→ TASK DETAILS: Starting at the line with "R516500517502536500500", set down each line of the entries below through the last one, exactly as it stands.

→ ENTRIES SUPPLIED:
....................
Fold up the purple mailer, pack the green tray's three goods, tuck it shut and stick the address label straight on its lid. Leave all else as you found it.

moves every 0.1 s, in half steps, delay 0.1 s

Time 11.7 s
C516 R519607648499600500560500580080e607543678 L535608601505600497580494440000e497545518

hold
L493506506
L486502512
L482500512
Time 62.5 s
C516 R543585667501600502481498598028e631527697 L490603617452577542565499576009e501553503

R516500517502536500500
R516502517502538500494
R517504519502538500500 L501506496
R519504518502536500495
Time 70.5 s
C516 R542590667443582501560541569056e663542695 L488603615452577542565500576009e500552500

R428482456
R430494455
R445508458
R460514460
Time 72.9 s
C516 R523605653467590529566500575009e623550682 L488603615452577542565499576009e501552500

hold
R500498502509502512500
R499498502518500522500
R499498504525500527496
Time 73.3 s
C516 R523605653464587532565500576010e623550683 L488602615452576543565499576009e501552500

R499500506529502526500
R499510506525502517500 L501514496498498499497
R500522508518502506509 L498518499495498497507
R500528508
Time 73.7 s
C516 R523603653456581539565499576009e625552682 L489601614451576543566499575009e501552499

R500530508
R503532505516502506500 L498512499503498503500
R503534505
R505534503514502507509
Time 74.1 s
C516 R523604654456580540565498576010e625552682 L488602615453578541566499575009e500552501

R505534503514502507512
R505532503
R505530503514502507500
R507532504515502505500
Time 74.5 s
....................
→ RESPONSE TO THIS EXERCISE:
R516500517502536500500
R516502517502538500494
R517504519502538500500 L501506496
R519504518502536500495
Time 70.5 s
C516 R542590667443582501560541569056e663542695 L488603615452577542565500576009e500552500

R428482456
R430494455
R445508458
R460514460
Time 72.9 s
C516 R523605653467590529566500575009e623550682 L488603615452577542565499576009e501552500

hold
R500498502509502512500
R499498502518500522500
R499498504525500527496
Time 73.3 s
C516 R523605653464587532565500576010e623550683 L488602615452576543565499576009e501552500

R499500506529502526500
R499510506525502517500 L501514496498498499497
R500522508518502506509 L498518499495498497507
R500528508
Time 73.7 s
C516 R523603653456581539565499576009e625552682 L489601614451576543566499575009e501552499

R500530508
R503532505516502506500 L498512499503498503500
R503534505
R505534503514502507509
Time 74.1 s
C516 R523604654456580540565498576010e625552682 L488602615453578541566499575009e500552501

R505534503514502507512
R505532503
R505530503514502507500
R507532504515502505500
Time 74.5 s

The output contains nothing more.